The Manson Family made it into the popular press during the
summer of 1969 as the perpetrators of ritualistic witchcraft
and brutal slayings. Over the course of two sweltering
Los Angeles nights, 12 victims were tortured and killed. In
Manson…, journalist, veteran, and best-selling author Jeff
Guinn offers the inquiring reader an engaging exposé on
the sociocultural and psychospiritual factors that led to the
brutal murders. Guinn’s primary source material comes from
numerous interviews with former members and associates
of the Manson Family. Guinn has artistically woven these
extensive interviews together to create an organic and
informative perspective. By recording the thoughts and
feelings of the actual characters involved, he provides
the reader an eerie familiarity with the events as the story
unfolds.
Guinn incorporates into this profile public records pertaining
to the frightful murders that shocked the nation. However,
unlike the popular true-crime manuscript on the same
subject, Helter Skelter, Guinn spends a relatively short time
discussing the heinous details of the Manson Family’s civil
transgressions. The target audience for this biography is
not the macabre-seeking masses looking for gruesome
descriptions of ritual slaughter. Rather, Guinn’s objectivity
appeals to professionals and laypeople of social science who
wonder what alignment of circumstances contributed to the
bitter saga of Charlie Manson.
Guinn opens the book with a gripping tale of Manson’s
unexplainable magnetism. The biography proceeds with
key influences on Manson’s upbringing. He pays particular
attention to the juxtaposition of a benevolent Christian
grandmother and a felonious mother, whose ideology fused
to create a righteous savagery that was foundational to
Manson’s psychology. The author’s engagement with origins
and early life provides valuable insight into the formation of
Manson’s radical, drug-infused philosophy.
Guinn later suggests that Manson’s prolonged residence in
the criminal-justice system provided designs for his nefarious
cult. For example, during one of his many incarcerations,
Charlie enrolled in a workshop on the practical application of
Dale Carnegie’s book, How to Win Friends and Influence People.
In the penal system, Manson also gleaned from Scientology
manipulative techniques that would ultimately assist him in
the recruitment of naïve and insecure supporters.

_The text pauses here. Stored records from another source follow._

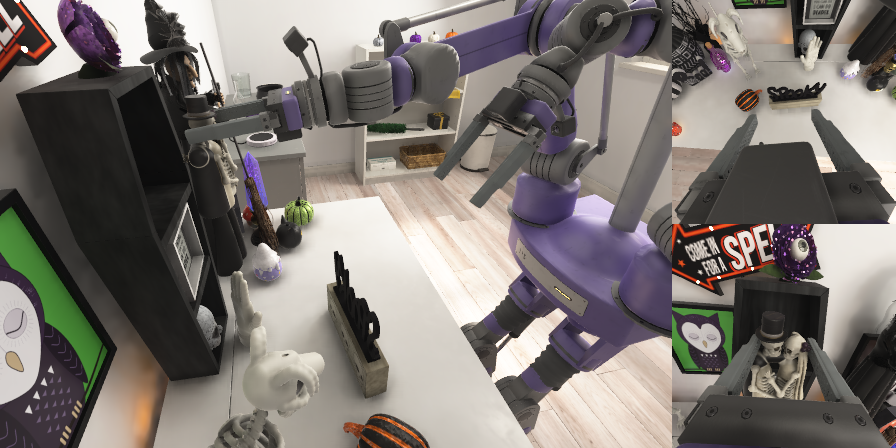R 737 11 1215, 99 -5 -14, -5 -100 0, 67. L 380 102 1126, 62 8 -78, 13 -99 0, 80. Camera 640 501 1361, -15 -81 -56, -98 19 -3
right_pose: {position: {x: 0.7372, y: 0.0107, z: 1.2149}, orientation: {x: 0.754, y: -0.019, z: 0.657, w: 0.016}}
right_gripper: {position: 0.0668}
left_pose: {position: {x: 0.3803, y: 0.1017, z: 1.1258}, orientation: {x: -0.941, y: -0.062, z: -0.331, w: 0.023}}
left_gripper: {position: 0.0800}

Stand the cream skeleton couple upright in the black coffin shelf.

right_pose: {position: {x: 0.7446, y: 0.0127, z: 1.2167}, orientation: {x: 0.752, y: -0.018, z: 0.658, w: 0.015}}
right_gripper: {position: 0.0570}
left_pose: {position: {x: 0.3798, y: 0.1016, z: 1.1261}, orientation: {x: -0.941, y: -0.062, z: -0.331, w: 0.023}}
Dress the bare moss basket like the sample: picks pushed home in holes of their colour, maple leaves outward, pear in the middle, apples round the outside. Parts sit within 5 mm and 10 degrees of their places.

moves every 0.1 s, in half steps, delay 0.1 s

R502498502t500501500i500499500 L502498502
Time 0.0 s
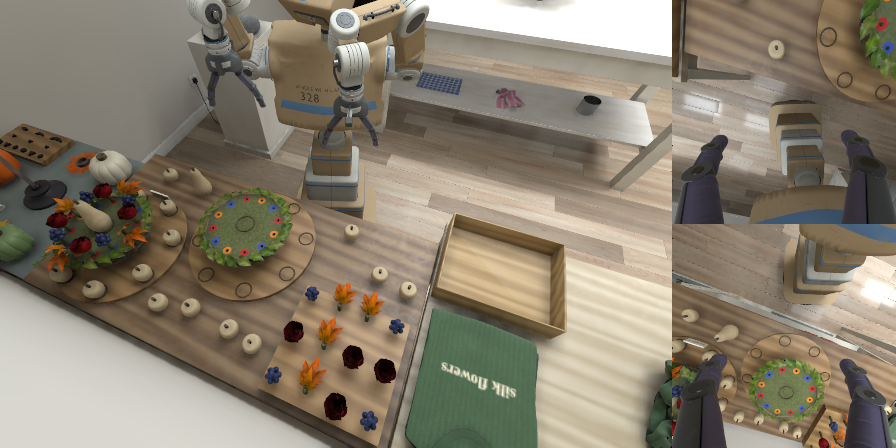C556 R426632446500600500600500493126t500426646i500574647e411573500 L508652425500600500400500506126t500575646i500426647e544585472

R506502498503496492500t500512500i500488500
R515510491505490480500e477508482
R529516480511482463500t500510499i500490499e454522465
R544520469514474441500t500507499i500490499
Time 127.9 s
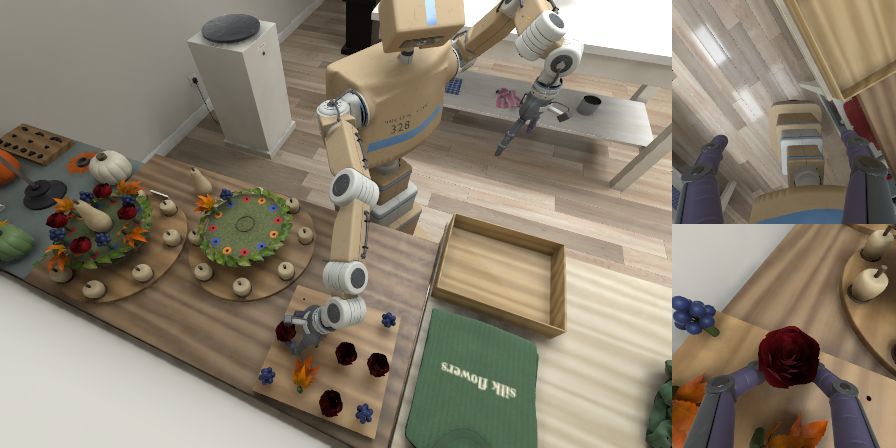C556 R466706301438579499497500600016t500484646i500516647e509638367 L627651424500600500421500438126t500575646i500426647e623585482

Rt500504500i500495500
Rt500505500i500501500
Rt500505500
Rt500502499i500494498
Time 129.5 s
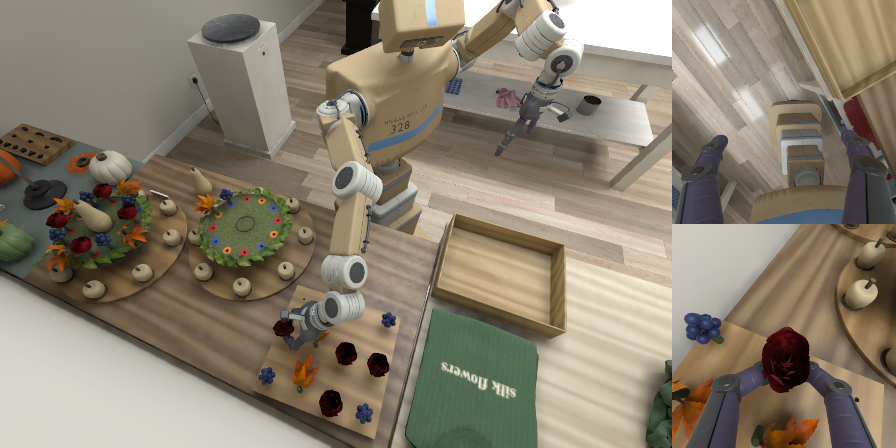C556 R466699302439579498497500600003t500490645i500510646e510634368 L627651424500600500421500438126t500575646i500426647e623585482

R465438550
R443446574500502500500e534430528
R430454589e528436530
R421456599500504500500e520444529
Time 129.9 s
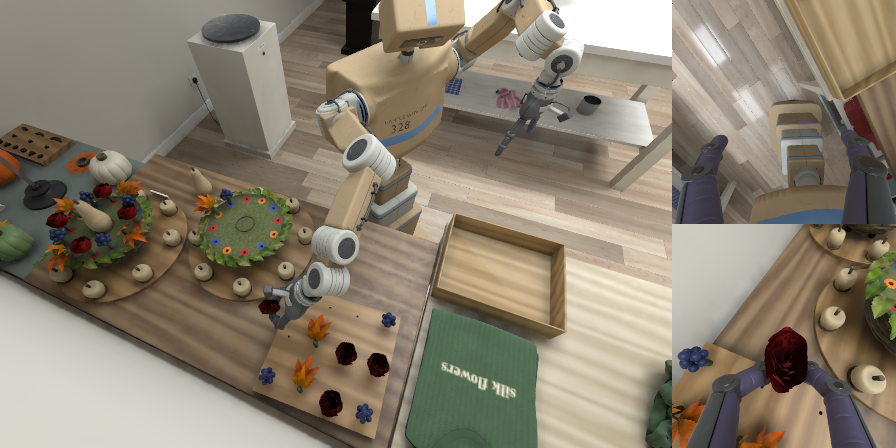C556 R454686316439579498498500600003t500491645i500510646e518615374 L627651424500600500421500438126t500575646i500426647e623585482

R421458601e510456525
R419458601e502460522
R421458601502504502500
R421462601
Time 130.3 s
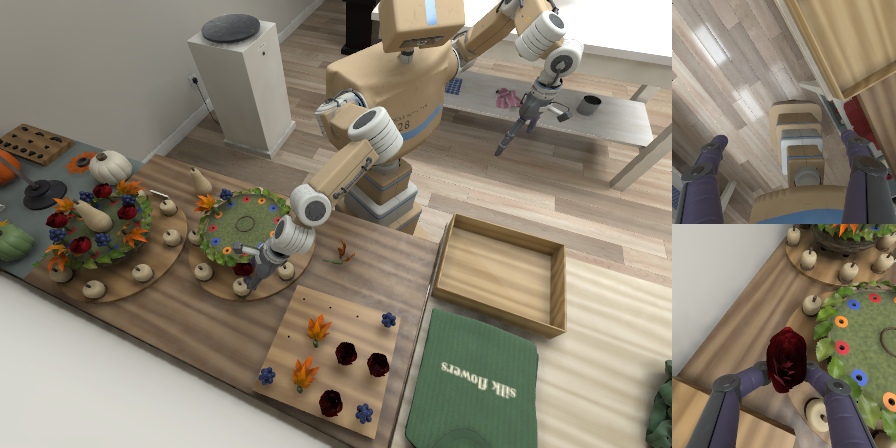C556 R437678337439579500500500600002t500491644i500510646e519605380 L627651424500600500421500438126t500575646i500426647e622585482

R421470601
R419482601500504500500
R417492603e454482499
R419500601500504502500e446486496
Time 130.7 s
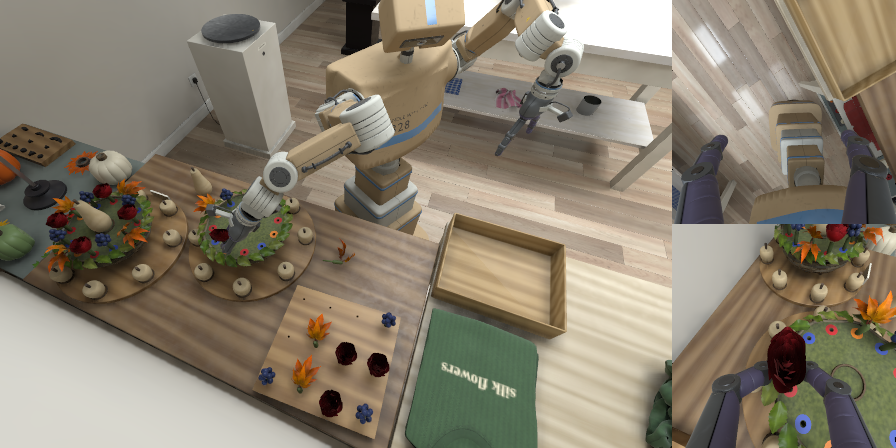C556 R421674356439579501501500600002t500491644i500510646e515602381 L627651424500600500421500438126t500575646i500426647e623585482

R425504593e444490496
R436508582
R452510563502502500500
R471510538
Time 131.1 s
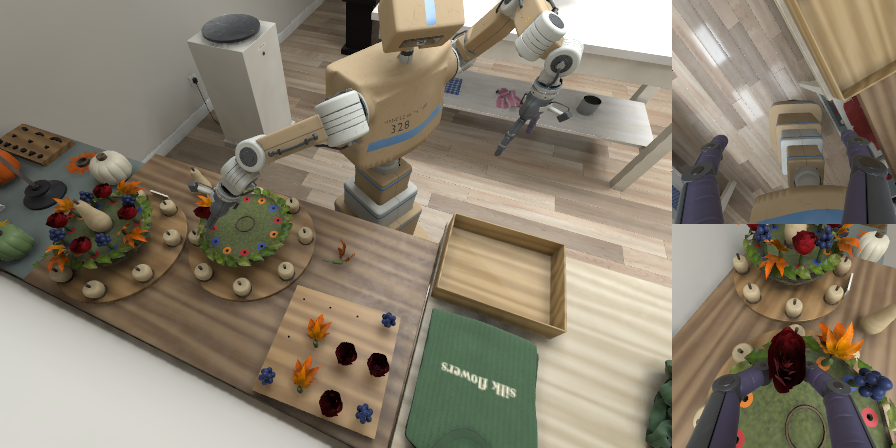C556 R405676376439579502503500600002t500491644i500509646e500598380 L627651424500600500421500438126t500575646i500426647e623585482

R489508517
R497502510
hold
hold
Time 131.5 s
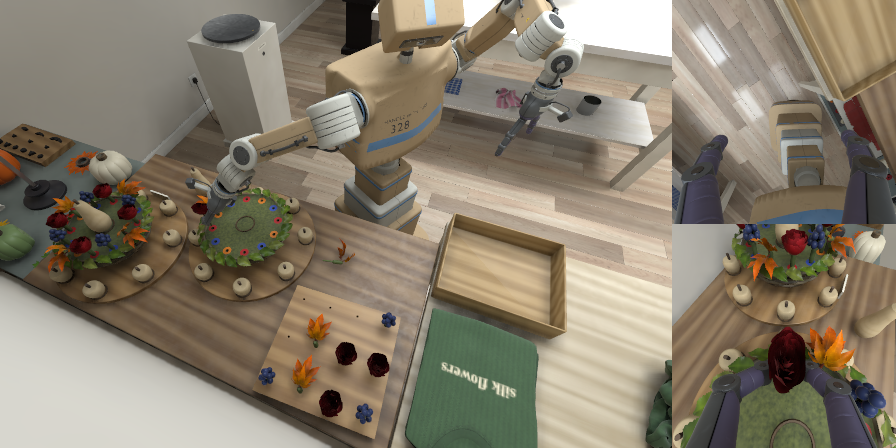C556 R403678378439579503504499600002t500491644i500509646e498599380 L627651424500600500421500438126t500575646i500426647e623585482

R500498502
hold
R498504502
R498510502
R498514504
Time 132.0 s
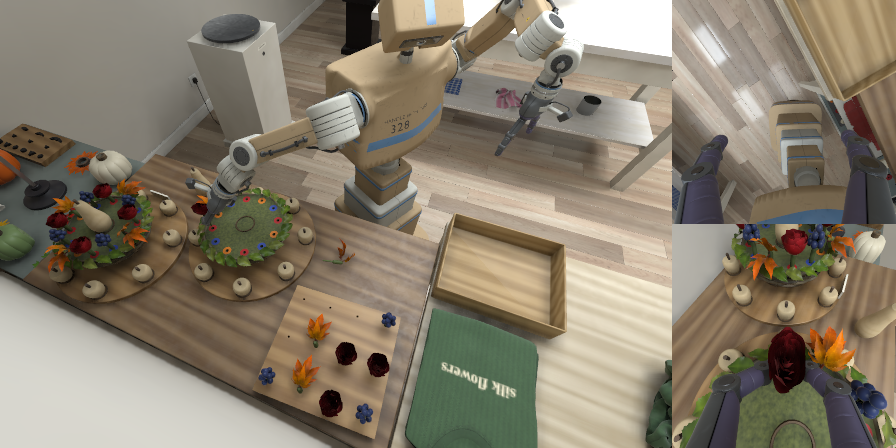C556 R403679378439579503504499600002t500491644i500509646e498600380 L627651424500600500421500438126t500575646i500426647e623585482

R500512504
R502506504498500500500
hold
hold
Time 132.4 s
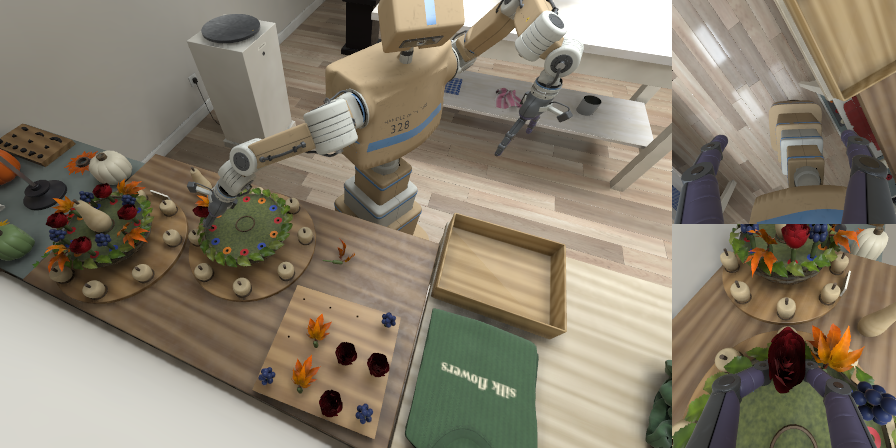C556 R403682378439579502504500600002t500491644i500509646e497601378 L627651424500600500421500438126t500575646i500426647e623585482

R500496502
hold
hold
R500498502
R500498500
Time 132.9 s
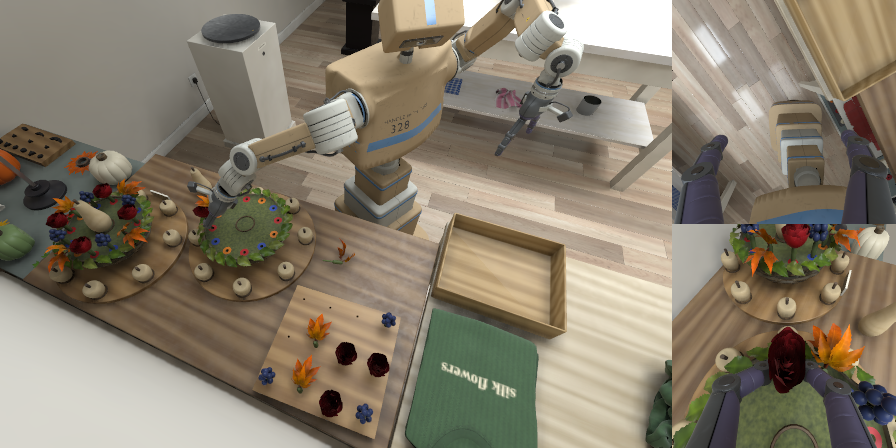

Guinn also pays meticulous attention to the methods that
Charlie employed to keep his followers obedient. Along
with their physical and emotional dependence on him,
Manson played on the chemical desires of his group. The
hallucinogenic drug LSD was routinely used to excite the
family’s mythos of an impending race war they called
Helter Skelter. Manson kept his followers busy preparing for
this mayhem through strenuous physical labor, including
ceaselessly probing the Death Valley desert for an escape
hatch: the phantasmagorical “bottomless pit.” Manson
told his followers that within this natural orifice, the family
would be sheltered during the impending conflict. In this
subterranean utopia they planned to wait out the bedlam
until their time came to emerge as heralded sovereigns of the
postapocalyptic earth. It didn’t quite work out that way. n
Book Review
About the Reviewer
RaeAnne Wiseman
is a graduate student at Hood College in
Frederick, Maryland. Here she researches
the ways individuals create existential
satisfaction through the process of life
review. Professionally Ms. Wiseman
works as Activities Director at a local
nursing home. In 2011 she founded
Existentialists Anonymous, a support
group to examine mortality and meaning in the absence of an
objective religious truth. n
It turns out our
mothers were right...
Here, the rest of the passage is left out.